First, the word “calories” is not a pejorative term. Active kids need daily calories. Kids aged four to six need around 1,800 calories a day, while seven- to 10-year-olds need about 2,000.

Second, while “fast food” has a negative health image, the reality is that a) it’s not the food that is “fast” — it’s the service; and b) there is no caloric difference between a home-made cheeseburger, mashed potato and buttered roll dinner made at home and a McDonald’s cheeseburger and fries.

Third, national surveys indicate that parents buy their kids “Happy Meals” only two or three times a month.

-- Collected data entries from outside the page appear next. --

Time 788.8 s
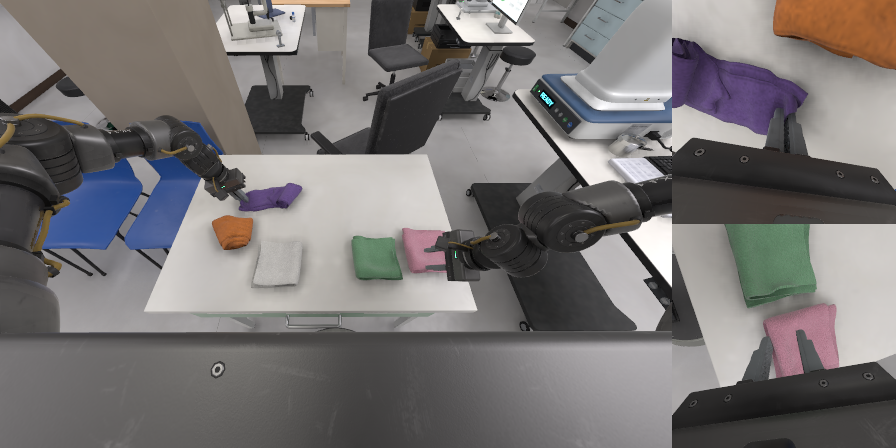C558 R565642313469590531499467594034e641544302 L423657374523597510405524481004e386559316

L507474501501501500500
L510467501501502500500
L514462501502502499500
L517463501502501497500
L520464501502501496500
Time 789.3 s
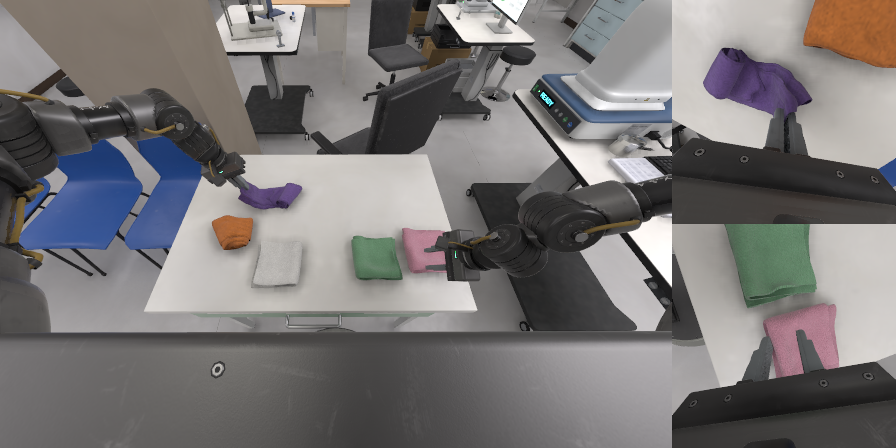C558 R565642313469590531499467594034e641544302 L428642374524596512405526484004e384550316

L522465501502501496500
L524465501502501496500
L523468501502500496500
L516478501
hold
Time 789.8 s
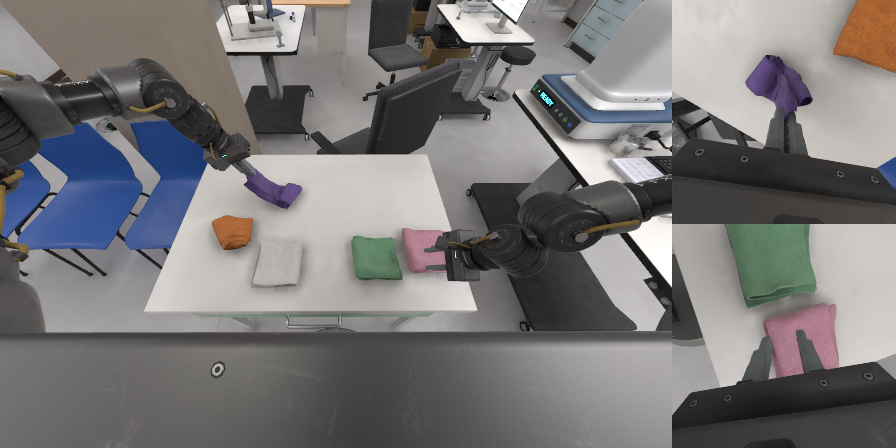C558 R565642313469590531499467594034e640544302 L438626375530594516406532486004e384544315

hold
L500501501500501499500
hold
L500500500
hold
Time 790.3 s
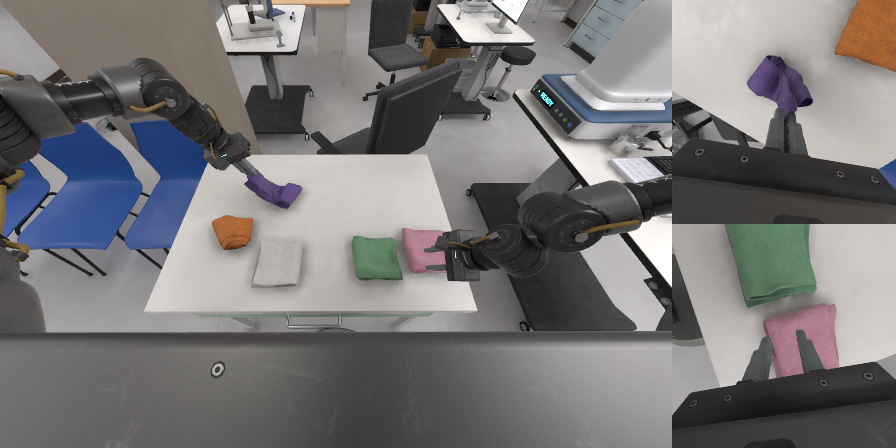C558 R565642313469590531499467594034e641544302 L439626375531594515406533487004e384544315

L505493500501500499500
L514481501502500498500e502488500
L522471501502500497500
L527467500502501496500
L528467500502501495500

Which means that overwhelming majority of children’s meals are served at home somewhere other than a fast-food restaurant.

Fourth, companies like McDonald’s have made a concerted effort to reduce the calories in their food. When “Happy Meals” were first introduced in the late 1970s, the calorie count was some 40 percent higher than the meals today, which offer between 380 and 700 calories.

The causes of obesity are complex. While simple solutions — like targeting fast food fare — are attractive and easy, they simply will not work. We need to combat obesity in a scientific way, ensuring that our children’s caloric intake is within their needs and stressing the importance of daily exercise to keep that intake in balance with caloric expenditure.

Dr. Elizabeth M. Whelan is president of the American Council on Science and Health.